After yesterday's hard work harvesting olives, we weren't sure we'd be able to get our volunteers up today, but they bounded out of bed this morning ready for a new day. OK, I'm exaggerating, but they did get up! They worshipped with the congregation at the Ramallah Local Church. In the afternoon, we drove south to visit Bethlehem and the Church of the Nativity.
Comments from Don about the first day in the country:
Hello to our church in Texas. First, thank each of you who are praying: for our safety, for the Lord to open our ears, eyes and hearts to His truth for us on this trip, and that our representatives in the Holy Land would have God's wisdom and discernment for our time here. Each of these prayers has been answering in a mighty as only God could do. Even though there was a baggage strike at Tel Aviv when we arrived and we couldn't pick up our luggage until 24 hours later, our friends picked us up and took excellent care of us seeing to our every need. What is truly amazing is that we could leave the plains of Texas one day and be visiting where Jesus walked in Galilee the next day. Is was a life changing experience as we rode and walked through the Galilee area. Now when I ready the Beatitudes in Matthew 5 I can almost hear and see Jesus as He was teaching His disciples and the crowds on that mountainside for I have truly walked where Jesus walked and my heart has been opened in a way that will bless me for the rest of my life.
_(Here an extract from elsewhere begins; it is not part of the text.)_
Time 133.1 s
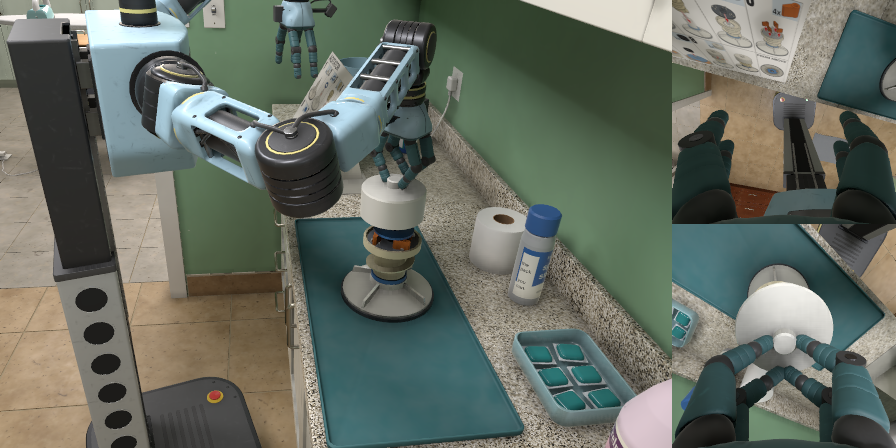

Comments from Jim about the Olive Harvest:
This day stated with prayer for opened hearts and guidance from God through the Holy Spirit. Our plan on this first full day of my first outreach trip was to help a Muslim family harvest olives. This was meant to build a relationship with the families here and allow us to carry out good works that God gave us to do. After a day of: spreading tarps, climbing ladders, beating branches with sticks, bombardment by falling olives, gathering sieving, bagging and transporting, taking photos, exchanging smiles, laughter and respect and sharing food and drink, the prayer was answered. I believe the Holy Spirit did guide us through the day and did open hearts to God's will. It was not only the hearts of those we helped, my heart was opened as well. I truly did not know what to expect to learn or see from helping what I had been told was an average Palestinian family. What I did learn was respect for these warm, genuine, honestly needing and grateful people. I was allowed to see just how much these people were like the trees we harvested from. The olive tree has been used in the Scripture of the Old and New Covenant as an illustration of the people in the Holy Land. As did the Jews and then the early church, the Palestinians certainly follow in line with the illustration. The olive tree struggles to thrive in the harsh Palestinian landscape. Sturdy and steadfast they grow in rocky soil surrounded by sharp thorn bushes and broken walls. Yet, even in this environment they are capable of producing useful and beneficial fruit. These average Palestinians are likewise struggling to exist in a harsh, poverty-stricken environment. Surrounded by the bristling thorns of politics, hatred and mistrust; and the broken stone walls of unforgiving, legalistic religions. They are likewise striving to produce useful and beneficial fruit in the form of their lives and children. How can we who were once grafted into the olive tree of God's family not feel the need to help new branches also be grafted into the body? My heart was opened and my mind was given guidance today. I say we cannot.